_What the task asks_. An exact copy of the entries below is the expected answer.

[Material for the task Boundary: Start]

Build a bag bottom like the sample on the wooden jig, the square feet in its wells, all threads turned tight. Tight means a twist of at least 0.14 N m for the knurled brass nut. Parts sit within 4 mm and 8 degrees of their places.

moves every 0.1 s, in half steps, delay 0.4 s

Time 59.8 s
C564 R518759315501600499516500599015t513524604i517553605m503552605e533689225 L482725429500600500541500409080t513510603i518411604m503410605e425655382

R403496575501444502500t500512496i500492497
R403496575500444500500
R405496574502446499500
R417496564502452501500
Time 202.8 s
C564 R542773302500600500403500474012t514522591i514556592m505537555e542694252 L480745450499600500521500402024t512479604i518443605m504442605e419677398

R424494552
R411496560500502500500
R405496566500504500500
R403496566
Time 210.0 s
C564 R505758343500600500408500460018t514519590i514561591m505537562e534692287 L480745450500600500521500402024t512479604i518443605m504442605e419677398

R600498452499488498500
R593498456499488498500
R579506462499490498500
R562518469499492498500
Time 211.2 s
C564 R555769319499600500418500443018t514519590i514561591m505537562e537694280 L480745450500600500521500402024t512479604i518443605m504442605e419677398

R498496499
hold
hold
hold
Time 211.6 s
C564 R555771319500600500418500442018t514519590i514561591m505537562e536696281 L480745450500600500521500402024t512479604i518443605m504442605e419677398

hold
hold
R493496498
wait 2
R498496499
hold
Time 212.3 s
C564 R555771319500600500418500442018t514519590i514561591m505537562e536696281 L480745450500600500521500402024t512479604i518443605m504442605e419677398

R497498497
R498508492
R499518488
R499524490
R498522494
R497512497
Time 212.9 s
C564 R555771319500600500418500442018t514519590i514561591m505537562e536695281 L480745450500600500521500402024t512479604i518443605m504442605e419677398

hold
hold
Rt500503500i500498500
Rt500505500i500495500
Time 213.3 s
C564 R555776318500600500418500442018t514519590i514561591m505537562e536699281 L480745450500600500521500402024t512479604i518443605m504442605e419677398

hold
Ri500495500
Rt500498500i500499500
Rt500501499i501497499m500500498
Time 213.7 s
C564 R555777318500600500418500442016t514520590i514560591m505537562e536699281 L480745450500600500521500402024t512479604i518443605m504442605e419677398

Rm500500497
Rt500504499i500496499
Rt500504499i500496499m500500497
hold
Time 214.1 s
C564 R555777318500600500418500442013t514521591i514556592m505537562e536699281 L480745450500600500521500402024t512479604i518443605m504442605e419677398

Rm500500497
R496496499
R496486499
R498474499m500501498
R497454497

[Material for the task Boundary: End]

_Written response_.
Build a bag bottom like the sample on the wooden jig, the square feet in its wells, all threads turned tight. Tight means a twist of at least 0.14 N m for the knurled brass nut. Parts sit within 4 mm and 8 degrees of their places.

moves every 0.1 s, in half steps, delay 0.4 s

Time 59.8 s
C564 R518759315501600499516500599015t513524604i517553605m503552605e533689225 L482725429500600500541500409080t513510603i518411604m503410605e425655382

R403496575501444502500t500512496i500492497
R403496575500444500500
R405496574502446499500
R417496564502452501500
Time 202.8 s
C564 R542773302500600500403500474012t514522591i514556592m505537555e542694252 L480745450499600500521500402024t512479604i518443605m504442605e419677398

R424494552
R411496560500502500500
R405496566500504500500
R403496566
Time 210.0 s
C564 R505758343500600500408500460018t514519590i514561591m505537562e534692287 L480745450500600500521500402024t512479604i518443605m504442605e419677398

R600498452499488498500
R593498456499488498500
R579506462499490498500
R562518469499492498500
Time 211.2 s
C564 R555769319499600500418500443018t514519590i514561591m505537562e537694280 L480745450500600500521500402024t512479604i518443605m504442605e419677398

R498496499
hold
hold
hold
Time 211.6 s
C564 R555771319500600500418500442018t514519590i514561591m505537562e536696281 L480745450500600500521500402024t512479604i518443605m504442605e419677398

hold
hold
R493496498
wait 2
R498496499
hold
Time 212.3 s
C564 R555771319500600500418500442018t514519590i514561591m505537562e536696281 L480745450500600500521500402024t512479604i518443605m504442605e419677398

R497498497
R498508492
R499518488
R499524490
R498522494
R497512497
Time 212.9 s
C564 R555771319500600500418500442018t514519590i514561591m505537562e536695281 L480745450500600500521500402024t512479604i518443605m504442605e419677398

hold
hold
Rt500503500i500498500
Rt500505500i500495500
Time 213.3 s
C564 R555776318500600500418500442018t514519590i514561591m505537562e536699281 L480745450500600500521500402024t512479604i518443605m504442605e419677398

hold
Ri500495500
Rt500498500i500499500
Rt500501499i501497499m500500498
Time 213.7 s
C564 R555777318500600500418500442016t514520590i514560591m505537562e536699281 L480745450500600500521500402024t512479604i518443605m504442605e419677398

Rm500500497
Rt500504499i500496499
Rt500504499i500496499m500500497
hold
Time 214.1 s
C564 R555777318500600500418500442013t514521591i514556592m505537562e536699281 L480745450500600500521500402024t512479604i518443605m504442605e419677398

Rm500500497
R496496499
R496486499
R498474499m500501498
R497454497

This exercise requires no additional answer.